L’EUROPE EST NOTRE AVENIR

13 août 2008 · Publié dans la catégorie Argumentaires 

La crise européenne est d’abord une crise du sens

L’Europe est la grande utopie de notre temps, la seule vraie « Nouvelle Frontière » pour nos générations et celles à venir. L’avenir de la France est indissociable de la construction européenne : c’est cette conviction profonde qui a conduit, depuis 60 ans, les socialistes à s’y engager résolument.
Longtemps, les aspirations populaires à la paix et à la prospérité ont été les moteurs de cette démarche. Désormais, la paix semble acquise alors que la prospérité paraît menacée par le mode contemporain de globalisation économique et financière.
L’élargissement sans renforcement politique à créé un effort de distanciation avec les peuples. L’Europe n’apparaît que comme un espace de droit, de libre circulation et d’échanges. D’où la crise d’identité.
Entre l’Etat - nation et l’espace - monde, pourtant, elle doit être un échelon pertinent de régulation, un lieu de création de richesses et de protection, à condition parallèlement de remettre sur le métier sa construction politique. Il faut redonner un sens à l’aventure européenne.
Au moment où de nouvelles puissances s’affirment, l’Union européenne doit sans tarder se remettre en ordre de marche, sous peine d’être condamnée à l’effacement.

L’Europe est l’espace politique pertinent

Cette conviction nous conduit à militer en faveur de transports de compétences, de procédures de décisions simplifiées, l’affirmation de droits sociaux, des institutions plus fédérales et parlementarisées.
Il faut s’inspirer, d’emblée de la stratégie de Lisbonne qui, en 2010, avait abouti à l’adoption d’objectifs économiques, sociaux et environnementaux.
Il faut bâtir, en effet, de nouvelles politiques communes : l’Europe de la recherche et de la connaissance, de l’énergie, de la défense en créant, dans un premier temps, des moyens propres, de l’environnement comme puissant levier en matière de croissance solidaire et responsable, d’une politique agricole commune refondée pour prendre en compte les objectifs nouveaux : alimentation, santé humaine et animale, aménagement du territoire, environnement.
Pour ce faire, une nouvelle répartition de l’effort budgétaire consenti, à pression fiscale constante, s’avère indispensable.

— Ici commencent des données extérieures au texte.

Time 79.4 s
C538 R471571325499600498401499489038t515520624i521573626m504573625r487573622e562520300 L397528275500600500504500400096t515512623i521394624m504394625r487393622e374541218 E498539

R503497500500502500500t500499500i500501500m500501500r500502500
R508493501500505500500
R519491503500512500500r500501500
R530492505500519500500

Il doit être doublé et porté à  2% du P.I.B. des Etats membres, le cas échéant par la création d’un impôt européen qui pourrait être assis sur le bénéfice des sociétés, en abandonnant, de plus, le principe de « juste retour » et en accroissant le droit de regard des parlements nationaux sur les dépenses.

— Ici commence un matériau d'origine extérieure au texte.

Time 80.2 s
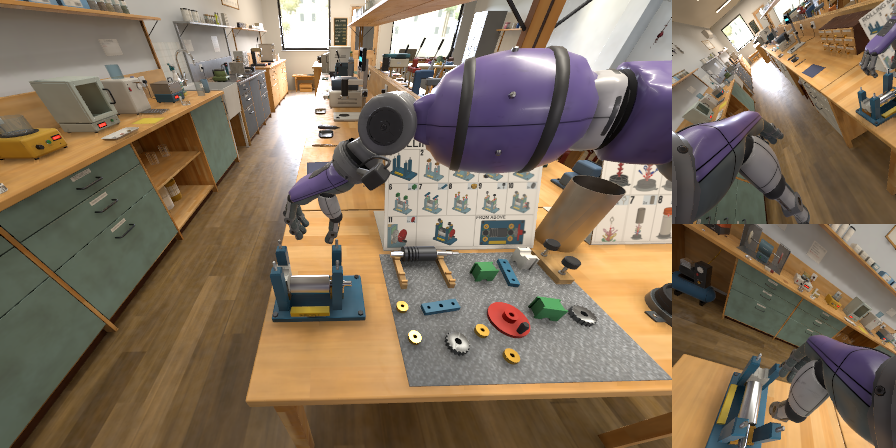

Nous devons œuvrer à définir un programme et une stratégie communes aux socialistes européens en vue des élections de 2009.

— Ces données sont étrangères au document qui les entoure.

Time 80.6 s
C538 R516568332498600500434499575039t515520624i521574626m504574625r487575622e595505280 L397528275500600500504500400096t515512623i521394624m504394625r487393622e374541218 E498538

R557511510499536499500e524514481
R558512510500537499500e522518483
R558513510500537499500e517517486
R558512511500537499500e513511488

Nous devons, dans cette perspective, dépasser les insatisfactions engendrées par la construction de l’Union, les divergences qui ont surgi lors du processus de ratification du Traité Constitutionnel Européen, veiller à détacher les prochaines élections des polémiques franco-françaises, et porter le programme du P.S.E dans le but de rapprocher l’Europe des citoyens et la rendre plus compréhensible par eux.